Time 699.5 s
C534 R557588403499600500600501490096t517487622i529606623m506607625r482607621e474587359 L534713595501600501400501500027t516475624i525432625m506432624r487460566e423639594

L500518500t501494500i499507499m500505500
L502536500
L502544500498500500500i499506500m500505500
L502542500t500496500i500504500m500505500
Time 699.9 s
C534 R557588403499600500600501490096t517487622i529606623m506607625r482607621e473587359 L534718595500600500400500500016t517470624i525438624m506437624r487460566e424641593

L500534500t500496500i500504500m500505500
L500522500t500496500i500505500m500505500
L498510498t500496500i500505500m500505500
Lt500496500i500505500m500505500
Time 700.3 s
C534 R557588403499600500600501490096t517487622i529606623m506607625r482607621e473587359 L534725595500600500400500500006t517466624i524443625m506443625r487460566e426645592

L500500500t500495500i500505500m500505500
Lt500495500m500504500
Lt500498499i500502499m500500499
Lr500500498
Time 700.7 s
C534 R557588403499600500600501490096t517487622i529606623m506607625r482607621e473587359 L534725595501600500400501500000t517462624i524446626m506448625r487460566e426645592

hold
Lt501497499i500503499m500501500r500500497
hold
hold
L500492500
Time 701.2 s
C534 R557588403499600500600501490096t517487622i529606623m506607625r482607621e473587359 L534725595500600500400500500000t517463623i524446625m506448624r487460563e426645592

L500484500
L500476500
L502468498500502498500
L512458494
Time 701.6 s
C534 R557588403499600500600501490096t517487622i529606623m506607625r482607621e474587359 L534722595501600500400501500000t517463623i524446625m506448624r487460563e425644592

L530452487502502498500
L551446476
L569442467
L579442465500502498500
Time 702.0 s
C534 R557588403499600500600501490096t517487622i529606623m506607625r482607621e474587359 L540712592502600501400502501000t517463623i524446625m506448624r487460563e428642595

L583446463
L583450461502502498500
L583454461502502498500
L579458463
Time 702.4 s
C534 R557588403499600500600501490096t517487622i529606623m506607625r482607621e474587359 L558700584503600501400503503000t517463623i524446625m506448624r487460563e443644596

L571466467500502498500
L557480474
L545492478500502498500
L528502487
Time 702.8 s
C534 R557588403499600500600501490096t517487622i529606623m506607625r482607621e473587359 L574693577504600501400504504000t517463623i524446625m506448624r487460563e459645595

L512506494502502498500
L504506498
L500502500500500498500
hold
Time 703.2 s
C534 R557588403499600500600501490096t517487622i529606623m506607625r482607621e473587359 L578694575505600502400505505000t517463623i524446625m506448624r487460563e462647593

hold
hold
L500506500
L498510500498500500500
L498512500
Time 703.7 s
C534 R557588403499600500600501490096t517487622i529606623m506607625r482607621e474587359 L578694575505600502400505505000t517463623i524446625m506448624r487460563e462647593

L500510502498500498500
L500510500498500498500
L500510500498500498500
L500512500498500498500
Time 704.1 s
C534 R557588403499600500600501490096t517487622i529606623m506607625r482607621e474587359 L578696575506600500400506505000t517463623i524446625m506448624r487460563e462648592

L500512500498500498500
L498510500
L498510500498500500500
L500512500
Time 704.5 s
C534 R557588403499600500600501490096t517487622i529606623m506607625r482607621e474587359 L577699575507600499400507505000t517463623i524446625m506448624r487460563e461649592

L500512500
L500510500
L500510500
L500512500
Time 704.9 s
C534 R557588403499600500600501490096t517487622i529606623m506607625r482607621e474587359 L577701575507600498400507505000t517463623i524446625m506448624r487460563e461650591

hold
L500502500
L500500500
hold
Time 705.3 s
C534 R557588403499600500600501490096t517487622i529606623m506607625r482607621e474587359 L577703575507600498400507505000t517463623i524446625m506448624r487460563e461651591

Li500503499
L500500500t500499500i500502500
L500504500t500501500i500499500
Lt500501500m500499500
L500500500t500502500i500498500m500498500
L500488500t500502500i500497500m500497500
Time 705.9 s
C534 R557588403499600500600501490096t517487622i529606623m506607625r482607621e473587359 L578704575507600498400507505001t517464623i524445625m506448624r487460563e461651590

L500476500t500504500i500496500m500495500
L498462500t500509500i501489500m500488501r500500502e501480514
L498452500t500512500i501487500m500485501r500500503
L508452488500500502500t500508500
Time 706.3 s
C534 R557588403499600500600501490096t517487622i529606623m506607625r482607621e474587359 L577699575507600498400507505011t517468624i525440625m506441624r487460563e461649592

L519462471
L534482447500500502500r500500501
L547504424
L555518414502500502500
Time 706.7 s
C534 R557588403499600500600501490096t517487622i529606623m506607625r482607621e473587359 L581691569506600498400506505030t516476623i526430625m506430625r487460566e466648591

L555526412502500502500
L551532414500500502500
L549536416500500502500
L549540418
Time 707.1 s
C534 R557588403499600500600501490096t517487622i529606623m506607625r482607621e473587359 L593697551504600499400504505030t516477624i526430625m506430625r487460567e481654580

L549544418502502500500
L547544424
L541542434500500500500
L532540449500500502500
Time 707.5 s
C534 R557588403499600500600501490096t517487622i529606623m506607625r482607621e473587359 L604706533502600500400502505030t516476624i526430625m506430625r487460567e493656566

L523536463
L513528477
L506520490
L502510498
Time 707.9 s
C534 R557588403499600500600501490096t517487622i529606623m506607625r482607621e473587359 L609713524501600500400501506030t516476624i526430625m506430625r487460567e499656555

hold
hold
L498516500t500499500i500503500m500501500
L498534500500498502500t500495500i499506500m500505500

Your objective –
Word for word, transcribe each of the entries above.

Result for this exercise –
Time 699.5 s
C534 R557588403499600500600501490096t517487622i529606623m506607625r482607621e474587359 L534713595501600501400501500027t516475624i525432625m506432624r487460566e423639594

L500518500t501494500i499507499m500505500
L502536500
L502544500498500500500i499506500m500505500
L502542500t500496500i500504500m500505500
Time 699.9 s
C534 R557588403499600500600501490096t517487622i529606623m506607625r482607621e473587359 L534718595500600500400500500016t517470624i525438624m506437624r487460566e424641593

L500534500t500496500i500504500m500505500
L500522500t500496500i500505500m500505500
L498510498t500496500i500505500m500505500
Lt500496500i500505500m500505500
Time 700.3 s
C534 R557588403499600500600501490096t517487622i529606623m506607625r482607621e473587359 L534725595500600500400500500006t517466624i524443625m506443625r487460566e426645592

L500500500t500495500i500505500m500505500
Lt500495500m500504500
Lt500498499i500502499m500500499
Lr500500498
Time 700.7 s
C534 R557588403499600500600501490096t517487622i529606623m506607625r482607621e473587359 L534725595501600500400501500000t517462624i524446626m506448625r487460566e426645592

hold
Lt501497499i500503499m500501500r500500497
hold
hold
L500492500
Time 701.2 s
C534 R557588403499600500600501490096t517487622i529606623m506607625r482607621e473587359 L534725595500600500400500500000t517463623i524446625m506448624r487460563e426645592

L500484500
L500476500
L502468498500502498500
L512458494
Time 701.6 s
C534 R557588403499600500600501490096t517487622i529606623m506607625r482607621e474587359 L534722595501600500400501500000t517463623i524446625m506448624r487460563e425644592

L530452487502502498500
L551446476
L569442467
L579442465500502498500
Time 702.0 s
C534 R557588403499600500600501490096t517487622i529606623m506607625r482607621e474587359 L540712592502600501400502501000t517463623i524446625m506448624r487460563e428642595

L583446463
L583450461502502498500
L583454461502502498500
L579458463
Time 702.4 s
C534 R557588403499600500600501490096t517487622i529606623m506607625r482607621e474587359 L558700584503600501400503503000t517463623i524446625m506448624r487460563e443644596

L571466467500502498500
L557480474
L545492478500502498500
L528502487
Time 702.8 s
C534 R557588403499600500600501490096t517487622i529606623m506607625r482607621e473587359 L574693577504600501400504504000t517463623i524446625m506448624r487460563e459645595

L512506494502502498500
L504506498
L500502500500500498500
hold
Time 703.2 s
C534 R557588403499600500600501490096t517487622i529606623m506607625r482607621e473587359 L578694575505600502400505505000t517463623i524446625m506448624r487460563e462647593

hold
hold
L500506500
L498510500498500500500
L498512500
Time 703.7 s
C534 R557588403499600500600501490096t517487622i529606623m506607625r482607621e474587359 L578694575505600502400505505000t517463623i524446625m506448624r487460563e462647593

L500510502498500498500
L500510500498500498500
L500510500498500498500
L500512500498500498500
Time 704.1 s
C534 R557588403499600500600501490096t517487622i529606623m506607625r482607621e474587359 L578696575506600500400506505000t517463623i524446625m506448624r487460563e462648592

L500512500498500498500
L498510500
L498510500498500500500
L500512500
Time 704.5 s
C534 R557588403499600500600501490096t517487622i529606623m506607625r482607621e474587359 L577699575507600499400507505000t517463623i524446625m506448624r487460563e461649592

L500512500
L500510500
L500510500
L500512500
Time 704.9 s
C534 R557588403499600500600501490096t517487622i529606623m506607625r482607621e474587359 L577701575507600498400507505000t517463623i524446625m506448624r487460563e461650591

hold
L500502500
L500500500
hold
Time 705.3 s
C534 R557588403499600500600501490096t517487622i529606623m506607625r482607621e474587359 L577703575507600498400507505000t517463623i524446625m506448624r487460563e461651591

Li500503499
L500500500t500499500i500502500
L500504500t500501500i500499500
Lt500501500m500499500
L500500500t500502500i500498500m500498500
L500488500t500502500i500497500m500497500
Time 705.9 s
C534 R557588403499600500600501490096t517487622i529606623m506607625r482607621e473587359 L578704575507600498400507505001t517464623i524445625m506448624r487460563e461651590

L500476500t500504500i500496500m500495500
L498462500t500509500i501489500m500488501r500500502e501480514
L498452500t500512500i501487500m500485501r500500503
L508452488500500502500t500508500
Time 706.3 s
C534 R557588403499600500600501490096t517487622i529606623m506607625r482607621e474587359 L577699575507600498400507505011t517468624i525440625m506441624r487460563e461649592

L519462471
L534482447500500502500r500500501
L547504424
L555518414502500502500
Time 706.7 s
C534 R557588403499600500600501490096t517487622i529606623m506607625r482607621e473587359 L581691569506600498400506505030t516476623i526430625m506430625r487460566e466648591

L555526412502500502500
L551532414500500502500
L549536416500500502500
L549540418
Time 707.1 s
C534 R557588403499600500600501490096t517487622i529606623m506607625r482607621e473587359 L593697551504600499400504505030t516477624i526430625m506430625r487460567e481654580

L549544418502502500500
L547544424
L541542434500500500500
L532540449500500502500
Time 707.5 s
C534 R557588403499600500600501490096t517487622i529606623m506607625r482607621e473587359 L604706533502600500400502505030t516476624i526430625m506430625r487460567e493656566

L523536463
L513528477
L506520490
L502510498
Time 707.9 s
C534 R557588403499600500600501490096t517487622i529606623m506607625r482607621e473587359 L609713524501600500400501506030t516476624i526430625m506430625r487460567e499656555

hold
hold
L498516500t500499500i500503500m500501500
L498534500500498502500t500495500i499506500m500505500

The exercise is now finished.